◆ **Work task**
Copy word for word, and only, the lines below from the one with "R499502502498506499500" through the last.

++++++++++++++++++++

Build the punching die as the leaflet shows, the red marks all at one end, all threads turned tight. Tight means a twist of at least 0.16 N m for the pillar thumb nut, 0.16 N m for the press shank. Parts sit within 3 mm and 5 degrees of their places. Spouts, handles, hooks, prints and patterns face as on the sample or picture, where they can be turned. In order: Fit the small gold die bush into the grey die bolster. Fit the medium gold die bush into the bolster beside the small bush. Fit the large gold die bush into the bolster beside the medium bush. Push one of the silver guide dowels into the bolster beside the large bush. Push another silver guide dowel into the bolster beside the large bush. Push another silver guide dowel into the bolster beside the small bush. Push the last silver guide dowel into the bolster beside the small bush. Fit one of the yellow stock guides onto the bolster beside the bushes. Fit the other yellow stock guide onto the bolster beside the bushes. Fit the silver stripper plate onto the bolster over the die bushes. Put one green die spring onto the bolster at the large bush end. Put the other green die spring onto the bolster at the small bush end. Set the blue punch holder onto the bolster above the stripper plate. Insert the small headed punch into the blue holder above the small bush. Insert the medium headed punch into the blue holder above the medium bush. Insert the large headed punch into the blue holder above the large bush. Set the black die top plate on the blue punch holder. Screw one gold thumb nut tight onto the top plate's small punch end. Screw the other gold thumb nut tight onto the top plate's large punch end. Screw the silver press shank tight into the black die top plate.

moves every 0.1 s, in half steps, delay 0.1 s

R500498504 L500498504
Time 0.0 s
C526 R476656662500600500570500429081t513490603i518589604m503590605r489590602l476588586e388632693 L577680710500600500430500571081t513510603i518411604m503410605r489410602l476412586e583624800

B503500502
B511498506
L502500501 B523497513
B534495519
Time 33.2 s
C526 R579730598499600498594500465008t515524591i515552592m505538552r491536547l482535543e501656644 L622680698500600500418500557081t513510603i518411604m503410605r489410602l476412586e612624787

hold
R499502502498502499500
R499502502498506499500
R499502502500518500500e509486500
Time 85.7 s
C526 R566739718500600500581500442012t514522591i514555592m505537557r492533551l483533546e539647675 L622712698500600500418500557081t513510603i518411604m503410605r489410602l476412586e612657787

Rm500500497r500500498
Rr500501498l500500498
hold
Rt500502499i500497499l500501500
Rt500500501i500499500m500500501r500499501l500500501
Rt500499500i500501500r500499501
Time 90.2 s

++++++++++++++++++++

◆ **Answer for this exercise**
R499502502498506499500
R499502502500518500500e509486500
Time 85.7 s
C526 R566739718500600500581500442012t514522591i514555592m505537557r492533551l483533546e539647675 L622712698500600500418500557081t513510603i518411604m503410605r489410602l476412586e612657787

Rm500500497r500500498
Rr500501498l500500498
hold
Rt500502499i500497499l500501500
Rt500500501i500499500m500500501r500499501l500500501
Rt500499500i500501500r500499501
Time 90.2 s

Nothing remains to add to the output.